Le réveil a à peine sonné qu’elle s’est jeté dessus pour l’éteindre. Ne pas le réveiller. Aller à pas de loup jusqu’à la cuisine, préparer une grande tasse de café corsé, comme il aime. A tâtons elle se guide par l’habitude des lieux. Trois pas puis à droite. La porte. Quatre pas puit à gauche, le salon.  Elle salue Big Ben, son broholmer, son gros nounours, qui s’est éveillé au moment où elle passe à son côté, esquivant ses pattes étendues sur le carrelage beige. Tous deux émergent lentement du sommeil, fermant les yeux à mesure que le rideau roulant se lève pour laisser passer les rayons du soleil de la fin d’été. Frissons. Ebroue. Une fois le café fait, elle retourne doucement vers la chambre. Il dort encore. Elle le regarde alors un moment, assise sur le bord du lit. Caresse ses cheveux. Ses yeux s’ouvrent, la regardent. Tous deux se souviennent de leur soirée de la veille. Il la remercie pour le café, s’installant de manière plus confortable, pendant qu’elle se love doucement contre lui pour profiter des derniers moments de douceur du matin.

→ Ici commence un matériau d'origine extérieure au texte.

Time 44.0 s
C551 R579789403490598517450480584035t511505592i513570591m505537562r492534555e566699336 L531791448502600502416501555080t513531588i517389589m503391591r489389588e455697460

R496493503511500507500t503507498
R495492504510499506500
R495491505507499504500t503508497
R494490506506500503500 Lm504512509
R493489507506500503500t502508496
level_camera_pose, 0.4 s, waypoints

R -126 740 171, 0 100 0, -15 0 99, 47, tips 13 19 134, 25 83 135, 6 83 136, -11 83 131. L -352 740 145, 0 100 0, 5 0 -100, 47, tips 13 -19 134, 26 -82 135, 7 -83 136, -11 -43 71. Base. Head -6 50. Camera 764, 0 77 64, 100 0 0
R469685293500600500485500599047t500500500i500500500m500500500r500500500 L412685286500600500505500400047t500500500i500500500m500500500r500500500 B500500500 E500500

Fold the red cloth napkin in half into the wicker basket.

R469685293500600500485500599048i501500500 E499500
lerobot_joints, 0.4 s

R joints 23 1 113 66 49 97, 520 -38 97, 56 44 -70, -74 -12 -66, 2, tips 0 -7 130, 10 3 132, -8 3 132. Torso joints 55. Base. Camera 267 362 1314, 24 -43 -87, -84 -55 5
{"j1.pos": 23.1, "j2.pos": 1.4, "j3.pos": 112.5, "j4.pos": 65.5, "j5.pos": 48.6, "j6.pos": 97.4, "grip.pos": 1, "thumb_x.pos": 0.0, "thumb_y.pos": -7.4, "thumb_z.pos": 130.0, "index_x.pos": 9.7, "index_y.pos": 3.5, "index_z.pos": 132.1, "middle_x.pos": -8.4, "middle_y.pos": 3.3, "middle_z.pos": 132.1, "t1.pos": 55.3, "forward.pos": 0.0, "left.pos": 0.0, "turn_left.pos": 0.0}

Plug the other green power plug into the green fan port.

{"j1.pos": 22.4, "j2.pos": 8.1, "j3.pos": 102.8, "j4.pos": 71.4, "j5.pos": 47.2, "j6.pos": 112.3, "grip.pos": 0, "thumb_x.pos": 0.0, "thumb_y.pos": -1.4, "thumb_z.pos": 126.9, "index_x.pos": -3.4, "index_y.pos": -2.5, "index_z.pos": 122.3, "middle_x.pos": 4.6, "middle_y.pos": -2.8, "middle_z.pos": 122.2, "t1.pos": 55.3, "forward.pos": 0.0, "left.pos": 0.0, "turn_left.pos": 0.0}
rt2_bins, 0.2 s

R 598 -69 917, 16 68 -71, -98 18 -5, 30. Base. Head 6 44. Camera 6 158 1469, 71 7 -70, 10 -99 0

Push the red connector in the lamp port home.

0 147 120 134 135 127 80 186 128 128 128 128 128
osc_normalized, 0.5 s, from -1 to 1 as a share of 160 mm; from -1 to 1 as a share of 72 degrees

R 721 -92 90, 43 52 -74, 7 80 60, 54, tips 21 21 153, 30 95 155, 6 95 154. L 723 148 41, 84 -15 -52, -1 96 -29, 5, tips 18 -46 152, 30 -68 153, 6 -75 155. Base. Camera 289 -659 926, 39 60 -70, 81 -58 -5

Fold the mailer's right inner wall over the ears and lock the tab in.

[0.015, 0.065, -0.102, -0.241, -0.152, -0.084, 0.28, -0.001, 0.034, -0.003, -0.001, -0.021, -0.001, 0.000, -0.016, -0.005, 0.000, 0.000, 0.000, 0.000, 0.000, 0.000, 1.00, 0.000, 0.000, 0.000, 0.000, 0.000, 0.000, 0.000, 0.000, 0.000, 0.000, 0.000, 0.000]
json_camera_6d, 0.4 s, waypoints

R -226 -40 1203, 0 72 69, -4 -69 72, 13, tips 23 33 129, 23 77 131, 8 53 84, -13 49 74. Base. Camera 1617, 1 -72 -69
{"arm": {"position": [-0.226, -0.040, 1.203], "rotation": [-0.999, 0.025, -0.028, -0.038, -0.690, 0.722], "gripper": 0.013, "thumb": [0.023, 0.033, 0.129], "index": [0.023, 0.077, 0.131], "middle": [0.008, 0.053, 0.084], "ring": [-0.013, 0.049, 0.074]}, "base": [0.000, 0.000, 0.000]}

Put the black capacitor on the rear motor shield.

Il est dix heures. Il faut y aller. Ils se dirigent vers la voiture postée à quelques mètres sur un banc de terre. C’est agréable un petit weekend en pleine campagne! Le molosse pantouflard les suit. Une fois les sacs mis à l’arrière de la Jeep bleue, ils se tournèrent l’un vers l’autre, les yeux dans les yeux.

« Tu vas me manquer »

En réalité… Il lui manquait déjà. Depuis la veille elle ne cessait de s’agripper à lui comme s’il allait tomber, disparaitre. Le soleil était doux et l’air chaud. Une sensation étrange, qu’elle ne connaissait pas s’installait dans sa tête.

« Désolé. Il faut que j’y aille… Un dernier bisou? » demande-t-il avec le sourire.

En réalité…

Sans se faire prier elle le prit dans ses bras tandis qu’il mettait ses mains autour de sa taille. Elle aurait voulu qu’il dure toujours, cet instant. Serrant son corps contre le sien, elle voulait le garder avec elle, rien que pour elle. Relâchant son étreinte, elle le fixe encore. Et, résignée, s’éloigne de deux pas en le regardant monter dans la voiture.

Il démarre. Un dernier coup d’oeil, les yeux plissés sous la lumière. Ce sourire qui la faisait chavirer à chaque fois. Quelques trop courtes secondes plus tard… le voilà parti. Elle est restée un moment, au bord de la route, comme figée.